☆Phantasmagoria☆
私がまだ大学生だった頃、
派遣会社に登録して
単発のアルバイトをよくしていました。
2015年5月14日、
通勤するサラリーマンをターゲットに
チラシを配るバイトをする事になっていて、
その日は朝4時半に
起きることになっていました。
なぜこんなに細かく
覚えているのかというと、
いつもながらのクセで、
事細かにその日の流れを
日記に記していたからです。(笑)
「早く起きないとな…」
なんて思いながら眠っていた前日、
今までに見たことのない、
不思議な雰囲気の夢を見ました。
私はベンチに座っていて、
目の前にはアイスかお菓子の
自動販売機があり、
そこから歌が聞こえてきます。
その場所は遊園地の廃墟で、
周りには私しかいませんでした。
なんとなく寂しい印象の
夢ではありますが、
その夢で聞こえてきたメロディーが
頭から離れず、
バイト中もずっと気になって
仕方ないくらいでした。
せっかくなので、
そのメロディーを形として残すために
自分で作詞・作曲を
してみようと思いつきました。
それが「Phantasmagoria」です。
Phantasmagoriaには、
幻灯とか、
走馬灯のように移り変わる幻影
という意味があります。
なんとなくですが、
廃墟の「廃れた感じ」には
死後の世界を彷彿とさせる気がして、
私が見た夢の映像も、
そのような寂しさや
孤独感がありました。
そうして始めた作詞作曲ですが、
割と私は歌詞とメロディーが
同時に浮かんでいきました。
夢で聞こえていた部分は、
サビの「今、その目を閉じれば」から
「想いを馳せた過去」
の部分だったので、そのまま取り入れ、
歌詞はどこか鬱っぽい、
でもどこか光を感じさせるような
不思議な雰囲気に作り上げました。
本当に大変だったのは、
初めていじった作曲ソフトの操作。
コツを掴むまでは、
自分の頭の中で思い浮かべている通りの
音にならず、
「今日もここまでしか進まなかったー!」
という日も多くありました。
編集にもかなりの時間を費やし
「ふぁんたすまごれや!」という
ファイル名に素材を集めては
自分に喝を入れていました。
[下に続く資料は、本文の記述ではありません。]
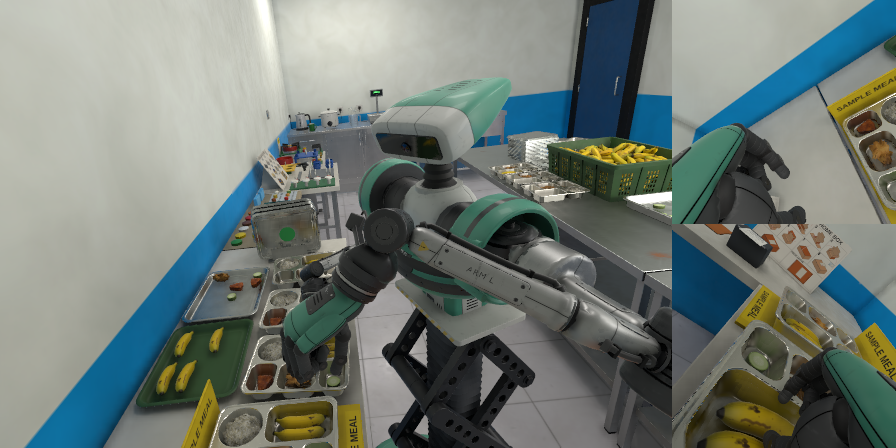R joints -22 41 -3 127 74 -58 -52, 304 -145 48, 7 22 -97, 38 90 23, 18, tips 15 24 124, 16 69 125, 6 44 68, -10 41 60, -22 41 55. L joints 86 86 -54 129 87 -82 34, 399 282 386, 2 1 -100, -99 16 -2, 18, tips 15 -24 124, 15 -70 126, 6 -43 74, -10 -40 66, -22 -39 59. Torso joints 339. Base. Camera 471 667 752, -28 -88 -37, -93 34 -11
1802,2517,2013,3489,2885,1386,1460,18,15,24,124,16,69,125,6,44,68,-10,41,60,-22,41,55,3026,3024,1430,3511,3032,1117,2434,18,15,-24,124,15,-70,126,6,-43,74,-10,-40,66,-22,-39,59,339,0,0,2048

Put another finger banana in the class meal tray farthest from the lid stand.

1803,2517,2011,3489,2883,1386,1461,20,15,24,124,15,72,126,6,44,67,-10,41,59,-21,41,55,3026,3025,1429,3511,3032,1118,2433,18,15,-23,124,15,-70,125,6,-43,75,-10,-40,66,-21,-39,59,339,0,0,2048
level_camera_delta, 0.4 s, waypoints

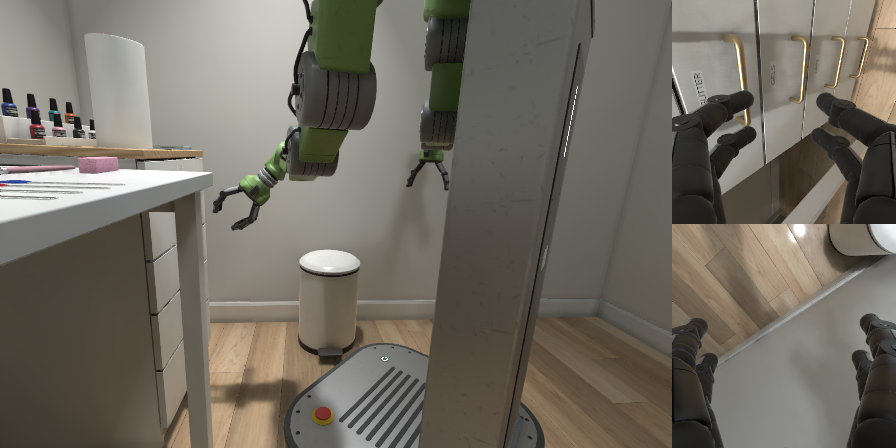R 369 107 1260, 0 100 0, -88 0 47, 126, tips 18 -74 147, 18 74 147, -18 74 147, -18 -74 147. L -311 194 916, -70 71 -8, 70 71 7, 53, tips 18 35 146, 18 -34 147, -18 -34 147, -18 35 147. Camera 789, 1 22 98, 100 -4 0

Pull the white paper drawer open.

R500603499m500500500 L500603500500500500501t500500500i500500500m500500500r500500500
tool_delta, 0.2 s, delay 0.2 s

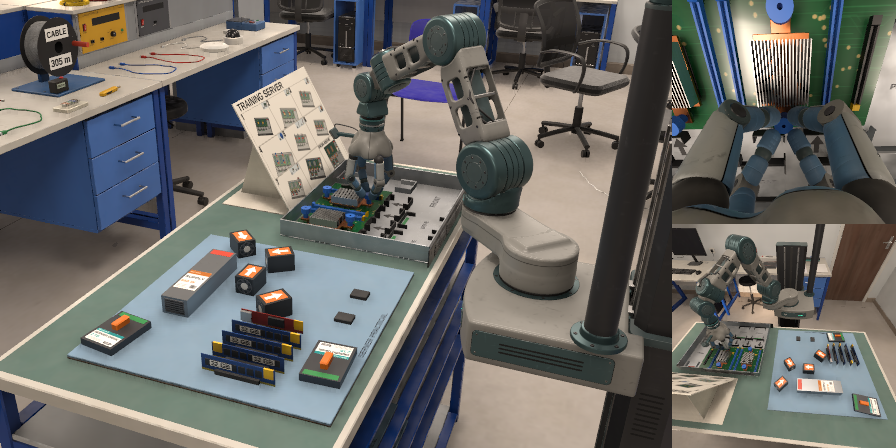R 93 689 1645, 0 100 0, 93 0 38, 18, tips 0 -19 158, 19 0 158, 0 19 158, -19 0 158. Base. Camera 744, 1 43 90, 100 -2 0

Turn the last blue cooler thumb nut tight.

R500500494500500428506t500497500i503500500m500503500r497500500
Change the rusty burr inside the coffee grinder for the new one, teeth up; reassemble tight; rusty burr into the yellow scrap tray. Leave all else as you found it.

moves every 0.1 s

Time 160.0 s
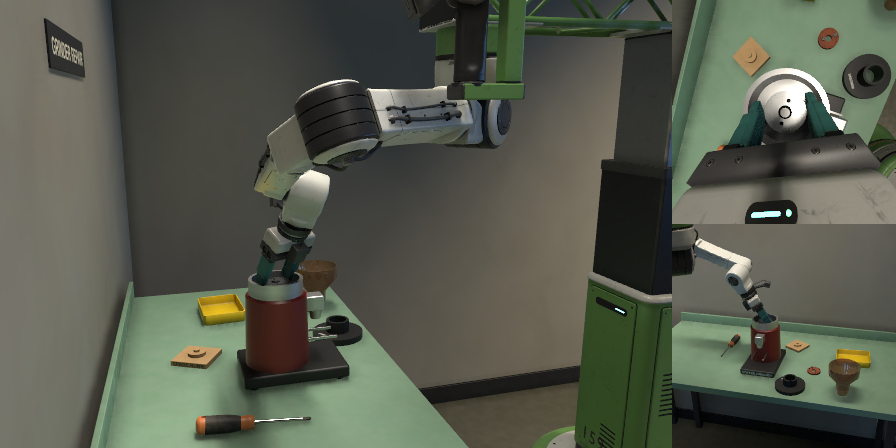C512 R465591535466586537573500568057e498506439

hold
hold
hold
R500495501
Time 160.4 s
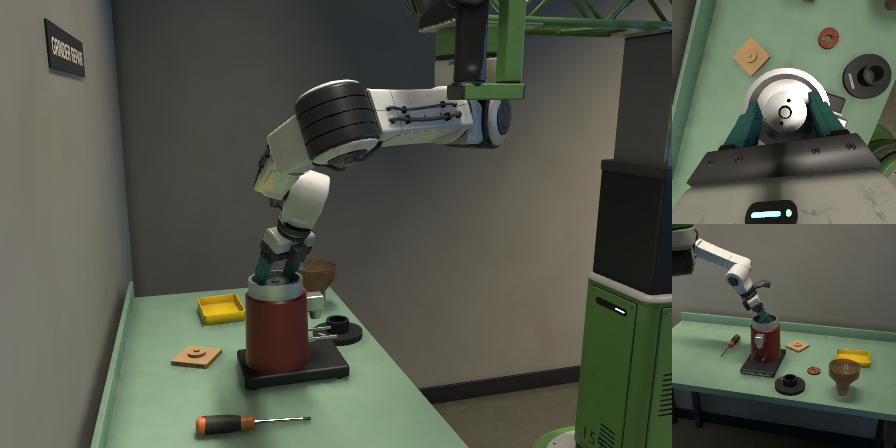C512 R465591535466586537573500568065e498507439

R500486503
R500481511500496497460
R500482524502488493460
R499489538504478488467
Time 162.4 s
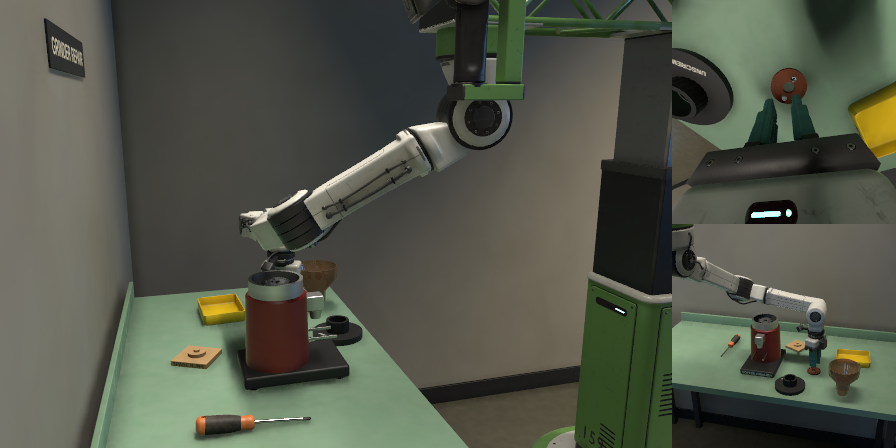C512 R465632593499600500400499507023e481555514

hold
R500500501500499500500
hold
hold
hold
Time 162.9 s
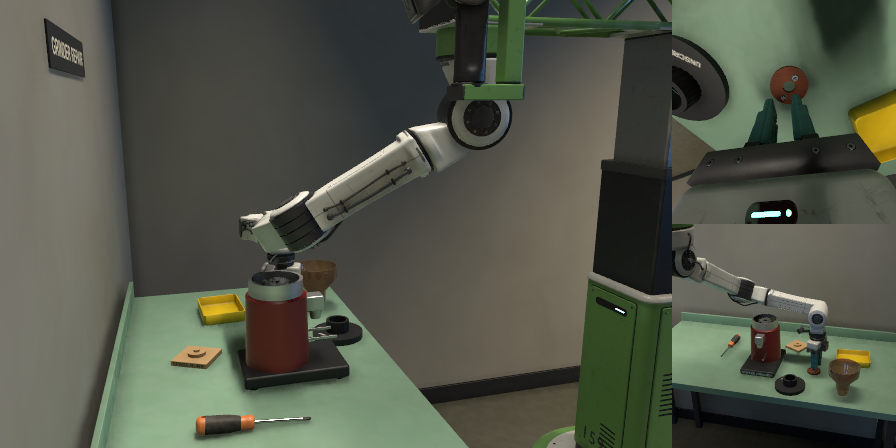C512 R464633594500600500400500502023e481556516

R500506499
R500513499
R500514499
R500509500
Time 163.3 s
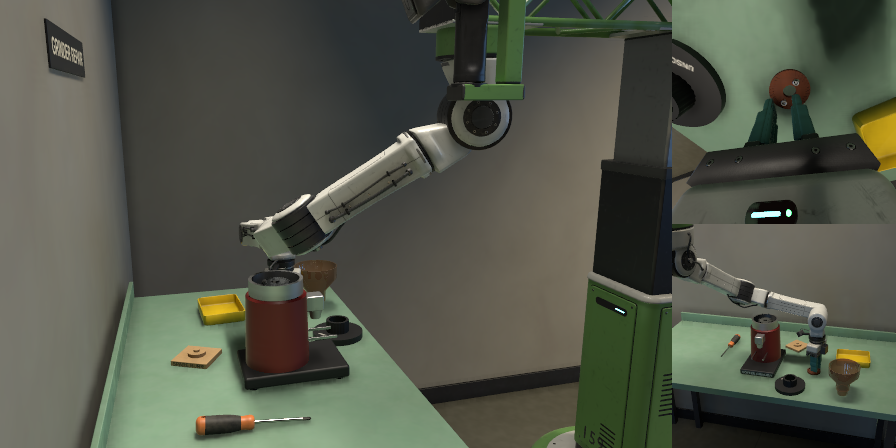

(笑)
(くだらないファイル名…)
なんとか制作を終え
投稿を完了したとき、
「案外、自分でやろうと思えば
出来るんだな」という
自惚れの気持ちが生まれました(笑)
もちろんまだまだ制作に関しては
勉強すべき事が多くあります。
今後もどんどん曲を作って
その曲の世界観を
楽しんでもらえたら
私にとって嬉しい
作品作りになるなと感じます。
廃れていくものには、「永遠」がある。